Fixes: d64696905554 ("Reimplement RLIMIT_SIGPENDING on top of ucounts")
Cc: Eric W. Biederman <ebiederm@xxxxxxxxxxxx>
Cc: Oleg Nesterov <oleg@xxxxxxxxxx>
Signed-off-by: Linus Torvalds <torvalds@xxxxxxxxxxxxxxxxxxxx>
Signed-off-by: Alexey Gladkov <legion@xxxxxxxxxx>
---
kernel/signal.c | 20 ++++++++++++++++----
1 file changed, 16 insertions(+), 4 deletions(-)

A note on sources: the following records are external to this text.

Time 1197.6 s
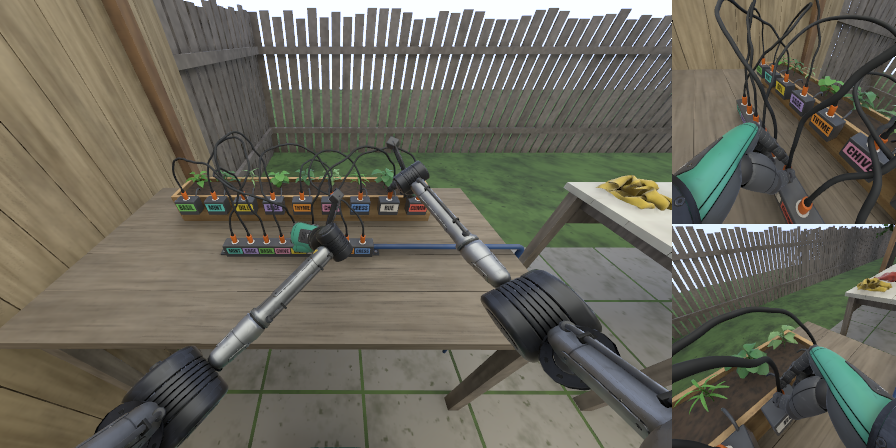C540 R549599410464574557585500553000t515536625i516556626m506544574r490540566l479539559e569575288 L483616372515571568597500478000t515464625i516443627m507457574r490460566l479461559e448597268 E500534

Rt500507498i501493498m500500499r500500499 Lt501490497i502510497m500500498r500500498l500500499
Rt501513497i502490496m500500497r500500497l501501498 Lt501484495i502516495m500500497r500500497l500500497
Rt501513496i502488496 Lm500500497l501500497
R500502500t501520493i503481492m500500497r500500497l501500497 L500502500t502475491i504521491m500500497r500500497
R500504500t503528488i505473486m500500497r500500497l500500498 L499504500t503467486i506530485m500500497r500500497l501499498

diff --git a/kernel/signal.c b/kernel/signal.c
index de0920353d30..e1e4d6d07f08 100644
--- a/kernel/signal.c
+++ b/kernel/signal.c
@@ -426,18 +426,30 @@ __sigqueue_alloc(int sig, struct task_struct *t, gfp_t gfp_flags,
rcu_read_lock();
ucounts = task_ucounts(t);
sigpending = inc_rlimit_ucounts(ucounts, UCOUNT_RLIMIT_SIGPENDING, 1);
- if (sigpending == 1)
- ucounts = get_ucounts(ucounts);
+ switch (sigpending) {
+ case 1:
+ if (likely(get_ucounts(ucounts)))
+ break;
+ fallthrough;
+ case LONG_MAX:
+ /*
+ * we need to decrease the ucount in the userns tree on any
+ * failure to avoid counts leaking.
+ */
+ dec_rlimit_ucounts(ucounts, UCOUNT_RLIMIT_SIGPENDING, 1);
+ rcu_read_unlock();
+ return NULL;
+ }
rcu_read_unlock();

- if (override_rlimit || (sigpending < LONG_MAX && sigpending <= task_rlimit(t, RLIMIT_SIGPENDING))) {
+ if (override_rlimit || likely(sigpending <= task_rlimit(t, RLIMIT_SIGPENDING))) {
q = kmem_cache_alloc(sigqueue_cachep, gfp_flags);
} else {
print_dropped_signal(sig);
}

if (unlikely(q == NULL)) {
- if (ucounts && dec_rlimit_ucounts(ucounts, UCOUNT_RLIMIT_SIGPENDING, 1))
+ if (dec_rlimit_ucounts(ucounts, UCOUNT_RLIMIT_SIGPENDING, 1))
put_ucounts(ucounts);
} else {
INIT_LIST_HEAD(&q->list);
--
2.29.3